Your work revolves around gender, power, and socio-political relations in African society. What academic qualifications prepared you for these complex endeavours?
Thank you for this important question. Interestingly, you qualified them as complex endeavours. I could not agree with you more. Gender-power relations are indeed perceived as complex, but in reality persistent patterns of inequalities in gender-power should not be complicated. This is because one of the most persistent patterns in the distribution of power is unequal between women and men, with males usually having a superior advantage over females. Emphasis on ‘usually’ because this is not an umbrella situation and to every rule there are exceptions. So we are advocating for equal opportunities for everyone to participate in leadership and decision-making.
The skewed general pattern that obtains at individual, community, and institutional levels shapes people’s opinions and dictates what is appropriate for women and men. This gas-lights people in their diversity — women and men, young, elderly, and so on, towards not what you feel is right for them, but what society expects of them.
For the qualifications that prepared me for my work, in addition to a PhD from Kenyatta University, Nairobi; a second degree from Lagos State University (LASU) in History and Diplomacy; and a Master’s degree in International Law and Diplomacy (MILD) from the University of Jos, a Management Course from Ghana Institute of Management and Public Adninistration (GIMPA), I have broadened my academic horizon with training courses in leadership, communication, gender mainstreaming, monitoring and evaluation, French language, and project management. My doctoral thesis was on women’s participation in elective politics.
How would you describe your method of feminist or gender advocacy?
My advocacy principles are person-centred and driven out of a passion for inclusion, empowerment, equal opportunity, fairness, and the need for everyone’s voice to be heard in decision-making. It is about an even playing field, softening the ground for everyone to participate, if they so wish. You would agree with me that everyone has a voice and an opinion, and it is important we all get an opportunity to project our voices. Not getting the opportunity to do so means stifling their voices and this can be disempowering and unhealthy.
How chaotic and unfair would it be if the court system, for example, does not have procedures in place and just clamps suspects in jail without the opportunity of fair hearing?
In a 2017 article titled ‘Women, equality, and African human rights system’ published in Pambazuka News, you argued that African women still lack the protection of human rights. But, it is safe to say that the same local and international laws or human rights instruments that apply to men also apply to women. So, why are women, even in this era, still crying about marginalisation and discrimination?
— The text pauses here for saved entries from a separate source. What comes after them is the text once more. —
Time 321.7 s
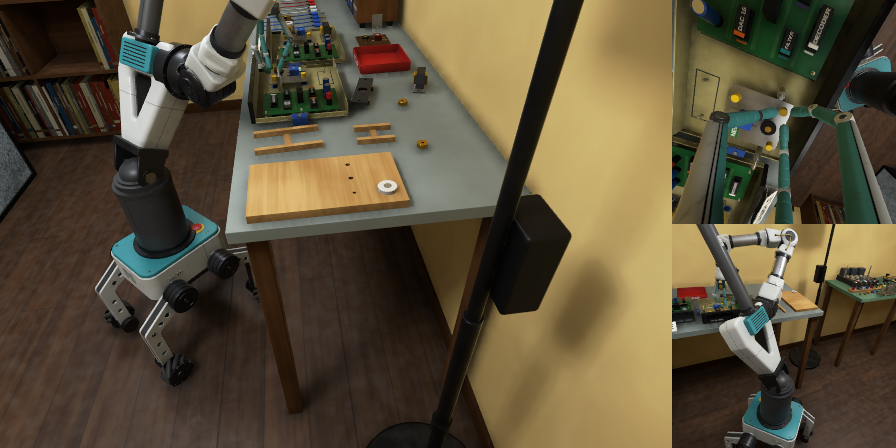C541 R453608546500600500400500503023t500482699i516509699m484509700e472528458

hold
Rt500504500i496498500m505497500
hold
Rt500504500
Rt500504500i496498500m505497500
The same laws indeed apply to women and men, and both genders would have benefitted from them equally if they were operating from the same position. Imagine two people, let us call them ‘A’ and ‘B’ are climbing a hill that has three levels. A is placed on level two while B is placed on level one, and they are to start hiking at the same time. Who do you think would reach the peak first? A, of course. This is why affirmative action is needed to enable us have more women in leadership and decision-making positions.
It is about the added value that women also bring to the mix which the entire society benefits from. So, striving for equity and equality is not done in abstraction. It is a product of gender analysis.
Many people believe that when it comes to socio-economic and political activities, gender equity — not gender equality, as most feminists would advocate — should be addressed. What is your take on this?
By the way, gender equity and gender equality recognise that women, as explained above, are not in the same ‘starting position’ as men due to historical and social disadvantages. It advocates for making room for flexibility and graduated changes that will lead to transformation. Rome, as they say, was not built in a day. At the moment, there are only four female senators out of 109 in Nigeria’s 10th Assembly. If this number grows to, let’s say 20 in 2027, it is a substantial increase that is worth celebrating because considerable progress has been made. This is the rationale behind some of the bills women advocated for in the 9th Assembly.
People must understand that this strategy is a temporary measure that will be re-evaluated and discontinued once parity has been achieved. This state is what we refer to as gender equity. Gender equality is a vehicle that can be used to get to gender equity.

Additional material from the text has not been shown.